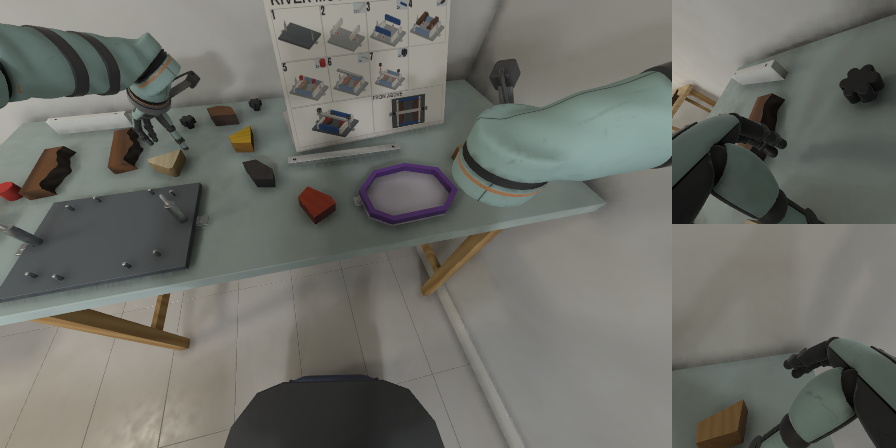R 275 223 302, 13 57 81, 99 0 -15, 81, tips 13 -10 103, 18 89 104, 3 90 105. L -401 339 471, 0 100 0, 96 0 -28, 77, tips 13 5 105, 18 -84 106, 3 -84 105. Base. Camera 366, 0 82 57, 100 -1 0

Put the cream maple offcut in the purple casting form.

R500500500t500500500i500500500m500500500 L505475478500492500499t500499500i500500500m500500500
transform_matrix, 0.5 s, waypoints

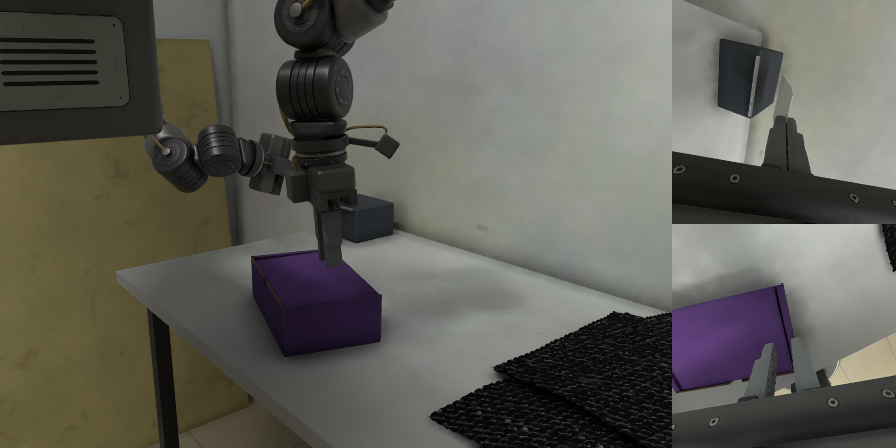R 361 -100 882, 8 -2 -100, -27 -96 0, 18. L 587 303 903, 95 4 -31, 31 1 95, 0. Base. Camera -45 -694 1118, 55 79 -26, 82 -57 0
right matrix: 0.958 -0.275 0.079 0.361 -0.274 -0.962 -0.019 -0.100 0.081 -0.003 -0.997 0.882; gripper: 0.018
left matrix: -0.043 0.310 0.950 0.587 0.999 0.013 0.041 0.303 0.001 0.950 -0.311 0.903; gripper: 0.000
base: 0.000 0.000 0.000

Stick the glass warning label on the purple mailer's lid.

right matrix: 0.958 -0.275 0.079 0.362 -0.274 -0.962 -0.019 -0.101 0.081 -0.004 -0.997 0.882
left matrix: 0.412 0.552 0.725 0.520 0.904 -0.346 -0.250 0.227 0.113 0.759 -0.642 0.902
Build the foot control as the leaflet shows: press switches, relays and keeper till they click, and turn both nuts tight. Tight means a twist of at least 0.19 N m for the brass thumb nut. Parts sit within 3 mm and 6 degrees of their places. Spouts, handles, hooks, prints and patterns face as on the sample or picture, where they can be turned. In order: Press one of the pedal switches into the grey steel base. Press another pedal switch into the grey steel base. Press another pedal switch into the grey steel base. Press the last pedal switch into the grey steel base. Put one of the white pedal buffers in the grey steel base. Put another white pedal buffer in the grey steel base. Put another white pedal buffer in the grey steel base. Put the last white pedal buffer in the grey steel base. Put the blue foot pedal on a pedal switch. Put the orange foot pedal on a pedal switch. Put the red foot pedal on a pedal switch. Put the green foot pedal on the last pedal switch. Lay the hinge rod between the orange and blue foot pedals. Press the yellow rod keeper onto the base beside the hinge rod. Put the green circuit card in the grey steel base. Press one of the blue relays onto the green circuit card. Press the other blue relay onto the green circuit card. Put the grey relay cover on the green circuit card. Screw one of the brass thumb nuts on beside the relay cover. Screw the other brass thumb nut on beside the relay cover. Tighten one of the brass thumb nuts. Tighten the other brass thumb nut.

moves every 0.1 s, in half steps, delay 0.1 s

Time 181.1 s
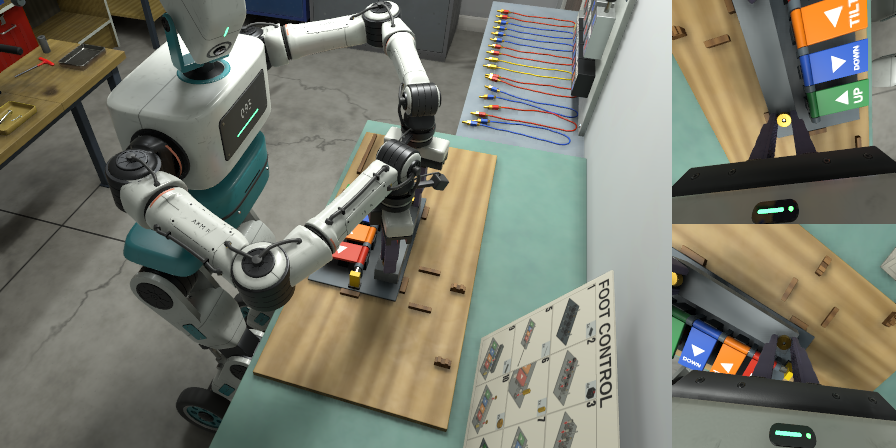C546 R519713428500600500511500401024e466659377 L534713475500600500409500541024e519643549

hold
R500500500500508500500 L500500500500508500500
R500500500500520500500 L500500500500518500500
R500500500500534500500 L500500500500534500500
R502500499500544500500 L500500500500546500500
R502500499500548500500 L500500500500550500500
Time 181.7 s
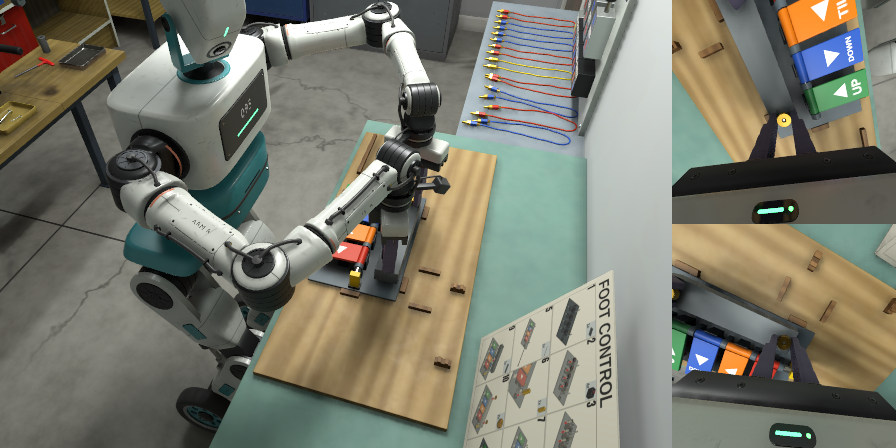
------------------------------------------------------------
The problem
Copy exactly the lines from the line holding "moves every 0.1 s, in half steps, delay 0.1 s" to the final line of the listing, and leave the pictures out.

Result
moves every 0.1 s, in half steps, delay 0.1 s

Time 181.1 s
C546 R519713428500600500511500401024e466659377 L534713475500600500409500541024e519643549

hold
R500500500500508500500 L500500500500508500500
R500500500500520500500 L500500500500518500500
R500500500500534500500 L500500500500534500500
R502500499500544500500 L500500500500546500500
R502500499500548500500 L500500500500550500500
Time 181.7 s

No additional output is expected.